Securities finance profile: Malaysia 2016

Securities finance profile: Malaysia 2016

  • Export:

SBL 

Securities lending in listed equities was introduced in Malaysia in January 2007 and is available to foreign investors. 

An enhanced lending model that offers an option to borrow and lend on an OTC basis was introduced in August 2009, under which the lender and borrower are able to directly negotiate and agree the terms. 

These transactions must, however, be reported via onshore borrowing and lending representatives and facilitated through Bursa Malaysia Securities Clearing Sdn Bhd (BMSCSB), notes Thomas Murray Data Services. 

Only securities that are specified by the approved clearinghouse are eligible for borrowing and lending transactions. 

More recent announcements by the Malaysian Securities Commission (Suruhanjaya Sekuriti Malaysia) on the Capital Markets and Services (Amendment) Act 2015 (CMSA) relate to netting provision of ‘qualified capital market agreement’ on securities-based lending transactions. 

The International Capital Market Association (ICMA) has already engaged counsel for an opinion relating to GMSLA/GMRA, which is currently outstanding notes Martin Corrall, regional product head for securities finance Citibank & chairman of Pan Asia Securities Lending Association. 

Success in Malaysia is dependent on robust risk management, says Rob Lees, co-head securities lending trading Brown Brothers Harriman. “Given some of the nuances and regulatory complexities, particularly around settlement fails, ensuring the right balance between risk and revenue maximisation is critical for beneficial owners.” 

Paul Solway, BNY Mellon head of securities finance Asia Pacific markets group describes Malaysia as the “new kid on the block” in terms of securities lending with a capital market that is progressively establishing itself within the region. “This is also the newest market to open offshore lending,” he says. 

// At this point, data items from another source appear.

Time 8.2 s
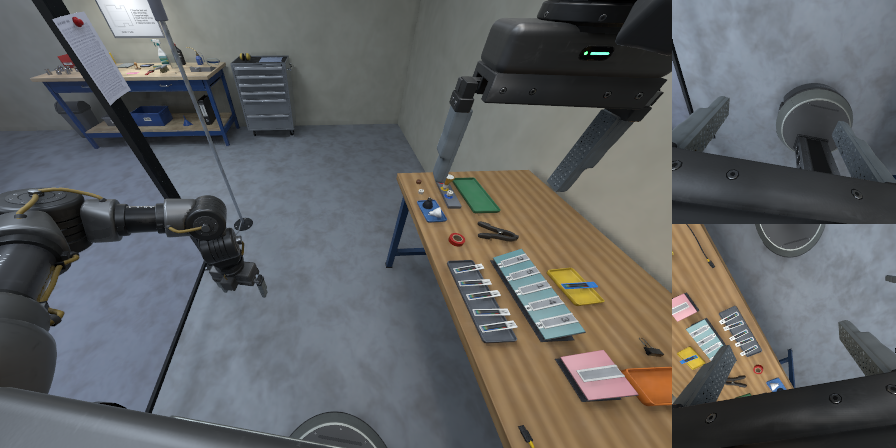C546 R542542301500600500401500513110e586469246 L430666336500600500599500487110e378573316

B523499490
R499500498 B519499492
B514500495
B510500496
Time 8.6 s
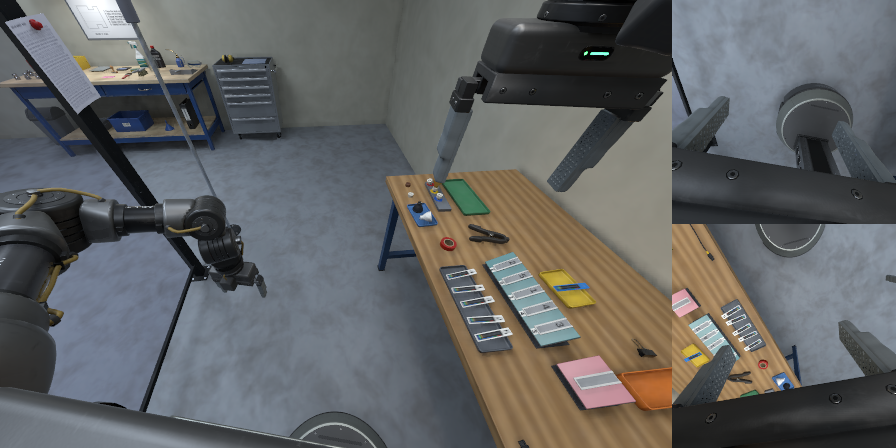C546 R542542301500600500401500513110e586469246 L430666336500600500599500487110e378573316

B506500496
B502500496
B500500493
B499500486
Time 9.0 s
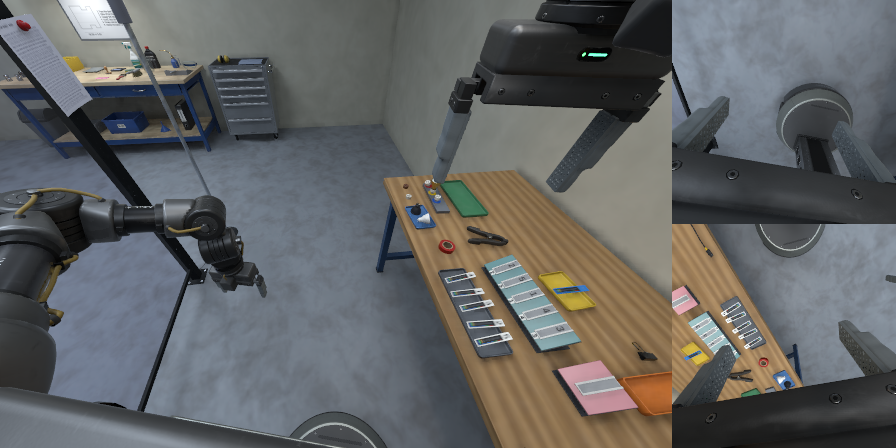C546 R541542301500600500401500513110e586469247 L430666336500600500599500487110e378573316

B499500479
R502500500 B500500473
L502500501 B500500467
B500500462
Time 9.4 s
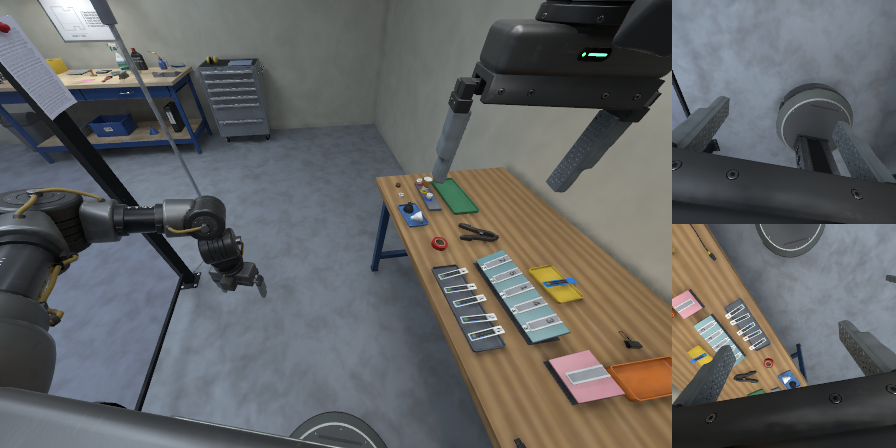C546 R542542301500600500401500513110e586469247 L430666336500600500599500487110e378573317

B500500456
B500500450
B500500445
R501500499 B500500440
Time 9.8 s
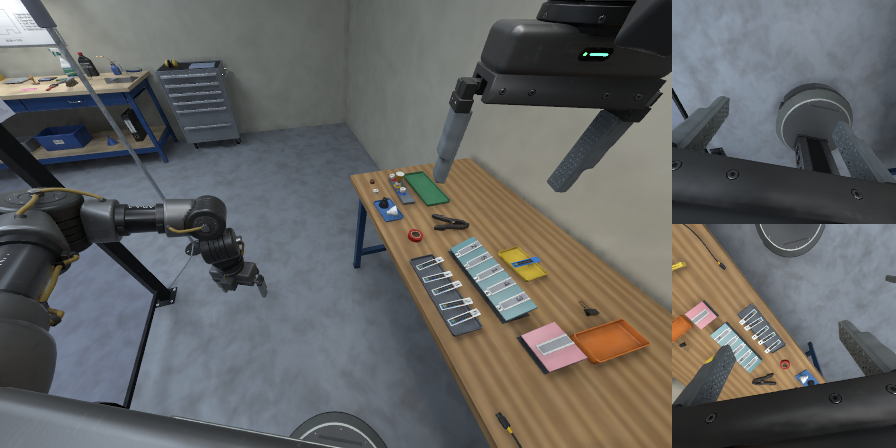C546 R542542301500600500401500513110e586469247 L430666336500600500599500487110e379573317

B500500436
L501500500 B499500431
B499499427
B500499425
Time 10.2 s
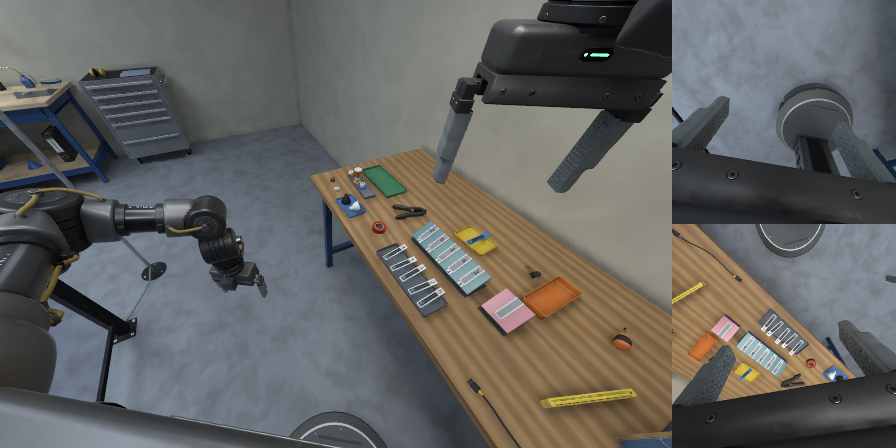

An update on the Malaysian securities lending market issued by CIMB last year notes that most participants are offshore houses, with only one domestic participant leading to limited supply and demand onshore. 

There is an acknowledgment of the need to encourage local fund managers to participate in lending programmes and incentivise local institutions to participate to increase demand. Potential future developments include the introduction of Islamic securities based lending to Shariah fund managers. 

EquiLend refers to increased interest in the Malaysian securities lending market and has started to see trading through its platform, says Andrew McCardle, head of EquiLend Asia. “There is more interest from the domestic community in how they can better integrate into the global market,” he adds. 

A number of initiatives were introduced during 2014 to enhance the competitiveness and efficiency of the Malaysian capital market, including the auto-closure of dormant central depository accounts and the mandatory reporting on ringgit assets held by non-resident ultimate beneficial owners, namely for debt securities and cash deposits. 

Repo 

Repo has been established for real time electronic transfer of funds and securities (RENTAS) since December 2001. Non‐residents are allowed to participate in the repo facility. The maximum tenure for repo is 365 days and the settlement procedure is conducted through RENTAS on a delivery versus payment (DVP) and delivery versus delivery (DVD) basis.